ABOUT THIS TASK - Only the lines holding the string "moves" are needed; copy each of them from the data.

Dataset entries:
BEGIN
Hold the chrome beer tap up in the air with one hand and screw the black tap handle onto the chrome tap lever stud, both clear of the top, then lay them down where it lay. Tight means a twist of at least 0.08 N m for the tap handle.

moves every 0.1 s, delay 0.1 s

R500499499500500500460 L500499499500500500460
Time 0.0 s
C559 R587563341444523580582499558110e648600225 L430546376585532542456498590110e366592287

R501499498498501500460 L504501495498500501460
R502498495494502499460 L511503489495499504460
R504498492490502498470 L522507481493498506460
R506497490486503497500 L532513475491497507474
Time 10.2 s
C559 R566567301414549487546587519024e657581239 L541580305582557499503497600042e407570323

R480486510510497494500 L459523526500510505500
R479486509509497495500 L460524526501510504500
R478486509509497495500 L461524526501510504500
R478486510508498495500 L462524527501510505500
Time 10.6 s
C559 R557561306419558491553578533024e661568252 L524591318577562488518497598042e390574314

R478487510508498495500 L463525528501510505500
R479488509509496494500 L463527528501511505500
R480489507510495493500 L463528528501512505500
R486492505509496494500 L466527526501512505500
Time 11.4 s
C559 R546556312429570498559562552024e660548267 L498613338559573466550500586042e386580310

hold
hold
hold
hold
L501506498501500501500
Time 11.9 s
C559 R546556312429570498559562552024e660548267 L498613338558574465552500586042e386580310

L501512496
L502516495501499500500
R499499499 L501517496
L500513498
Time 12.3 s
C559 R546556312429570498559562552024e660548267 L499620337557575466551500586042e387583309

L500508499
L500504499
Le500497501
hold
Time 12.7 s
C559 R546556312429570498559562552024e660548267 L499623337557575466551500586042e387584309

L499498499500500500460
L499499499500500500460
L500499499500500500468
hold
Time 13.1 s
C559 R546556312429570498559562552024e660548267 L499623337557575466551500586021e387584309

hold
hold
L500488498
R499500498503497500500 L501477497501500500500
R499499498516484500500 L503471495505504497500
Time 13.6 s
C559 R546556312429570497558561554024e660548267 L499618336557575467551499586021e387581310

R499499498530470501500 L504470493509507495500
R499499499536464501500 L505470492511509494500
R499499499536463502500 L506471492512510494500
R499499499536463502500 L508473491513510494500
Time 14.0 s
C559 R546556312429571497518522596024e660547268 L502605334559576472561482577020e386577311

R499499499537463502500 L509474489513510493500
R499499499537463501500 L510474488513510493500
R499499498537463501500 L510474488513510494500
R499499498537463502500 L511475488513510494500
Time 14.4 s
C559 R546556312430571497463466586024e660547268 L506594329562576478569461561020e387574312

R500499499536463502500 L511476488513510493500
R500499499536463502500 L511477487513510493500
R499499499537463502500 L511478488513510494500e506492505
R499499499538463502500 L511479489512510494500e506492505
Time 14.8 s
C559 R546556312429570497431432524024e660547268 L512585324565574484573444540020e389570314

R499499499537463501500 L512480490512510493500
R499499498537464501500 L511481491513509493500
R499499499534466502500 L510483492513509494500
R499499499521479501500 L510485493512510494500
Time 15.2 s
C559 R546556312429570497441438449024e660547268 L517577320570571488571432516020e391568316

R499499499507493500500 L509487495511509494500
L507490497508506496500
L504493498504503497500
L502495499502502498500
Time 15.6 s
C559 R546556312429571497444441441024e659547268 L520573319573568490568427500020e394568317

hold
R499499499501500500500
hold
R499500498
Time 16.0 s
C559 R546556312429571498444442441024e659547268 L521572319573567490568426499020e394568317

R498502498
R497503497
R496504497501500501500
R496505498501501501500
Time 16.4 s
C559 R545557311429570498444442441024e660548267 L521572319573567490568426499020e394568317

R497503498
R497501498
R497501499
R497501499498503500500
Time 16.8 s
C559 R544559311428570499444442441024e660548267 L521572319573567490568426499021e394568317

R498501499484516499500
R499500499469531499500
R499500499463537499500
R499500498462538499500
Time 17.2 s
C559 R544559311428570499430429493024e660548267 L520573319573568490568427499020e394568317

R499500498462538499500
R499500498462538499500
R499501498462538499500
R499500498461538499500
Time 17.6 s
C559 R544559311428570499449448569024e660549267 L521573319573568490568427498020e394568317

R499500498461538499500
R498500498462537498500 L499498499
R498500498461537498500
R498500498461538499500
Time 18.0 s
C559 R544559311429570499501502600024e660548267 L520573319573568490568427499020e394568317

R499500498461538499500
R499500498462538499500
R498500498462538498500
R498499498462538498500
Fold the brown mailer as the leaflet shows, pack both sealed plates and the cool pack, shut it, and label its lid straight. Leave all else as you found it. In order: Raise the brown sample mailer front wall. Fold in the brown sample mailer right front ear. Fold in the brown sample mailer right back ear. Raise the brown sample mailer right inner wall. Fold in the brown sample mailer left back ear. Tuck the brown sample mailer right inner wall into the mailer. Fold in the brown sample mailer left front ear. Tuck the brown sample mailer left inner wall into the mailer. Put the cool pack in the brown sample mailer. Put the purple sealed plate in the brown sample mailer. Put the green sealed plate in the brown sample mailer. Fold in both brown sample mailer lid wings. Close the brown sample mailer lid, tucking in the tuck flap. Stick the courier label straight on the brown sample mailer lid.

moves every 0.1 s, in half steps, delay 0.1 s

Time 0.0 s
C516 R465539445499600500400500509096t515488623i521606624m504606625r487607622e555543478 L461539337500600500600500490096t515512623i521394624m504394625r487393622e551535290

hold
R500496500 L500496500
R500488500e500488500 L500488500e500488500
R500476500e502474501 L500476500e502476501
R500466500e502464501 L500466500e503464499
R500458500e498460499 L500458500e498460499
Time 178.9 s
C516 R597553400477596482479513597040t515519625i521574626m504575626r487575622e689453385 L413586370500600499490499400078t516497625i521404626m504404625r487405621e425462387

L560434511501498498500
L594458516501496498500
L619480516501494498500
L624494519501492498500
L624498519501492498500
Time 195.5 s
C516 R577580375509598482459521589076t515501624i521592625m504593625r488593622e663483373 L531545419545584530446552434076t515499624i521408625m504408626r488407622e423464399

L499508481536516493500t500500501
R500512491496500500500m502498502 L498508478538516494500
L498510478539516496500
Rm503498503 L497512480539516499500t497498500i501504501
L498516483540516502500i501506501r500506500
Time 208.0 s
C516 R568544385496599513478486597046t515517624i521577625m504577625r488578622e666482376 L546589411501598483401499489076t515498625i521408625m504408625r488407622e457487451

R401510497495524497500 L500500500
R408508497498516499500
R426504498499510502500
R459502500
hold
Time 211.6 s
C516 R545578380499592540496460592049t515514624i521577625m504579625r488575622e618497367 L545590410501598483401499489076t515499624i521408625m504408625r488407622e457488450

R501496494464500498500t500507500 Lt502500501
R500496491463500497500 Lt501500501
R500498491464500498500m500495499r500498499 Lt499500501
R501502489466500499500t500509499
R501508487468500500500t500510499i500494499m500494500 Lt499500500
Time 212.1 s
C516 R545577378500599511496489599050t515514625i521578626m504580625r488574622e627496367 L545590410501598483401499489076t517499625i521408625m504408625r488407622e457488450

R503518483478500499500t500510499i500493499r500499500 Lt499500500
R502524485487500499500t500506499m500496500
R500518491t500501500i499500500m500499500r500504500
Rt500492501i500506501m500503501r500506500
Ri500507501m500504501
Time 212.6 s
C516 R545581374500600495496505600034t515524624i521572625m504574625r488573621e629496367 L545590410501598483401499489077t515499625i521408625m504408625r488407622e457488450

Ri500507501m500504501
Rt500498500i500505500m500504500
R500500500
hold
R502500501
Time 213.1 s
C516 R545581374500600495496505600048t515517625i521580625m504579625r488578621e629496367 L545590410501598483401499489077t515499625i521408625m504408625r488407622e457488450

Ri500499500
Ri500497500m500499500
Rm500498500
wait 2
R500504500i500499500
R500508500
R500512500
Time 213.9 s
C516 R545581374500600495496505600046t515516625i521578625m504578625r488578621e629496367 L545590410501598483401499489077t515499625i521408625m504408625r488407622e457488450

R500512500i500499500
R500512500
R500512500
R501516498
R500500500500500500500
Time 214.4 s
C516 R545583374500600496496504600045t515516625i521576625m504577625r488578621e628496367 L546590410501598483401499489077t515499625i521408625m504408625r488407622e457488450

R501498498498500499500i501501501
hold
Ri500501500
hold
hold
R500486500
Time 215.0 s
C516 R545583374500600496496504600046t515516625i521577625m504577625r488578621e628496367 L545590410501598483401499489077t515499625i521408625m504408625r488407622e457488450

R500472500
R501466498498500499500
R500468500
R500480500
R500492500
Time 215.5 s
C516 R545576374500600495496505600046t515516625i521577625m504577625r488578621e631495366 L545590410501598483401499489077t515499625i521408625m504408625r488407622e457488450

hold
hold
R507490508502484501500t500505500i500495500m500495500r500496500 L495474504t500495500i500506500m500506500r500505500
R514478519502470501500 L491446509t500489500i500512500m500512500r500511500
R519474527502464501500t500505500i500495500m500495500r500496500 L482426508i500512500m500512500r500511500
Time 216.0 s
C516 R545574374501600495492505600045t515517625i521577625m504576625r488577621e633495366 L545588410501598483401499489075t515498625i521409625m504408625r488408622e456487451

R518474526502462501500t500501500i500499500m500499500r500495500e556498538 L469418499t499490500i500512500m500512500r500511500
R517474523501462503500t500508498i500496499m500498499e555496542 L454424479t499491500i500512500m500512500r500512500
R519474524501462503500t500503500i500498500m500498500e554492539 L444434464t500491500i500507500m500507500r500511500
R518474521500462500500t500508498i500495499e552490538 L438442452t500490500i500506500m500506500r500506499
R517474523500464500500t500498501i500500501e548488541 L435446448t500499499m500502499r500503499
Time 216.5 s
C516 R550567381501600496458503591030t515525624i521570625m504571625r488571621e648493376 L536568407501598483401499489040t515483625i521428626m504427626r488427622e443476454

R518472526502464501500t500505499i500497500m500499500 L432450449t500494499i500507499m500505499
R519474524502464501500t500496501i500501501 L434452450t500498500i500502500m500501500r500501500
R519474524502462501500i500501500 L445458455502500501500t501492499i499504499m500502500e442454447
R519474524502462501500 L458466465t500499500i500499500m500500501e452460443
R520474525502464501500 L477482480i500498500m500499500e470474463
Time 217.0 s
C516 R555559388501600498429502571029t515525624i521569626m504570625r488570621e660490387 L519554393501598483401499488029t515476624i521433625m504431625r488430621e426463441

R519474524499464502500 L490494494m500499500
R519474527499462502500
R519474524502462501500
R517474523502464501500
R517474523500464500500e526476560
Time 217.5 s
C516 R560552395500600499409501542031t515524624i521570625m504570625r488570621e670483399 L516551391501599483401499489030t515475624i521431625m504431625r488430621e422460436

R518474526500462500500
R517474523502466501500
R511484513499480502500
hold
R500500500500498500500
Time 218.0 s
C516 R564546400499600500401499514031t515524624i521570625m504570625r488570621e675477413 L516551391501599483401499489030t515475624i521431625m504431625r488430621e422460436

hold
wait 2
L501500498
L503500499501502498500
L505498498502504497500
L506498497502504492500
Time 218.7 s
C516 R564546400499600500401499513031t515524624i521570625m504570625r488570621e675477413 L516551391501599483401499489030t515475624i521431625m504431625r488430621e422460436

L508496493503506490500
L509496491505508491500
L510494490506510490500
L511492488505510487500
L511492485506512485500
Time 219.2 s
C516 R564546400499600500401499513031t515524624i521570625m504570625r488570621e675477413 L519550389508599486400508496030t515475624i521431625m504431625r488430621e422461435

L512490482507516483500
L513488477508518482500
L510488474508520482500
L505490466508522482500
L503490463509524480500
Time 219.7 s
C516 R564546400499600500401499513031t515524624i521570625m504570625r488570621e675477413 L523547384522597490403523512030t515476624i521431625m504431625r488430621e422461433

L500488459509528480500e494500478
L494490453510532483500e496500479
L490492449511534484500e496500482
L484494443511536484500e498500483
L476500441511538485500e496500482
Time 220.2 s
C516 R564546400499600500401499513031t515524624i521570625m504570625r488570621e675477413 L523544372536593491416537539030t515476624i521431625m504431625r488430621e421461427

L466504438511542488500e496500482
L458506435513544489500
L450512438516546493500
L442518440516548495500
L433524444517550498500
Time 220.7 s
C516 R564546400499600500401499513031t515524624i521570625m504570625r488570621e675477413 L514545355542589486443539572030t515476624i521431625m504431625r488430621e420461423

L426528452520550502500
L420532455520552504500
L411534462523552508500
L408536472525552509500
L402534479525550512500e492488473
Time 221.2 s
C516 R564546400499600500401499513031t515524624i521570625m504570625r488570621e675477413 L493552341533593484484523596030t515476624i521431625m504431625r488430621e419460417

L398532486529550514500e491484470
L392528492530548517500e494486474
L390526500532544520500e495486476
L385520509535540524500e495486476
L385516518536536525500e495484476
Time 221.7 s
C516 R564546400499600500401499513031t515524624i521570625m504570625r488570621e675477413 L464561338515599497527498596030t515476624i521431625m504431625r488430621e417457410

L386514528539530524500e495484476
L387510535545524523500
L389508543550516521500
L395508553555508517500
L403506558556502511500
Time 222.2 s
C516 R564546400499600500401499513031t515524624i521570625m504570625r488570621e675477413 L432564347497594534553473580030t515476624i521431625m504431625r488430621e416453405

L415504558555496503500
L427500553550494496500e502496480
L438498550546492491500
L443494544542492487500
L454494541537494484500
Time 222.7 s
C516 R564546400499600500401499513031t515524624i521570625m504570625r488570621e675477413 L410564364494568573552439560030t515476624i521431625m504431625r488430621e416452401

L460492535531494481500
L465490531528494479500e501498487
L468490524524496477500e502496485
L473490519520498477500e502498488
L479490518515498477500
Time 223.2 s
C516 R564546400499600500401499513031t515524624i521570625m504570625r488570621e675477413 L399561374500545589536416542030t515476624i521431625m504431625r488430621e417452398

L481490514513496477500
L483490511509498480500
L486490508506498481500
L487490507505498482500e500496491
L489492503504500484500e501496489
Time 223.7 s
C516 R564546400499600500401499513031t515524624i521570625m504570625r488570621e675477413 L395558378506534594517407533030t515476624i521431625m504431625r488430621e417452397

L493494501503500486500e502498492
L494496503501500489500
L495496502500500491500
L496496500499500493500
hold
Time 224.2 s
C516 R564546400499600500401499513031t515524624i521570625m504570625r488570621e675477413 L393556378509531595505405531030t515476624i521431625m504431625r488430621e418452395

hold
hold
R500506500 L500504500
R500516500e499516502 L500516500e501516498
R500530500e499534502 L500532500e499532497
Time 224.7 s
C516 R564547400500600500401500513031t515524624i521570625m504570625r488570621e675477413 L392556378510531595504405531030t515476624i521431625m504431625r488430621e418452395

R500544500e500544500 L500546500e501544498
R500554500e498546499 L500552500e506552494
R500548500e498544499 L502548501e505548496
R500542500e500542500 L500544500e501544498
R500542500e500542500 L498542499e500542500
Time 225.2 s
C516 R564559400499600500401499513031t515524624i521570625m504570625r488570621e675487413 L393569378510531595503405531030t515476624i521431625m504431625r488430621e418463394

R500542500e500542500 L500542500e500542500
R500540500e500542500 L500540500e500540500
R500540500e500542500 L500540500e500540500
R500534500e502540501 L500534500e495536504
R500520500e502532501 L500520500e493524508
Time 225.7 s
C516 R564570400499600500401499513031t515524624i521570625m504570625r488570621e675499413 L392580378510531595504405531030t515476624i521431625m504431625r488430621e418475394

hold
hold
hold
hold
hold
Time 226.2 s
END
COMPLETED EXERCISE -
moves every 0.1 s, delay 0.1 s
moves every 0.1 s, in half steps, delay 0.1 s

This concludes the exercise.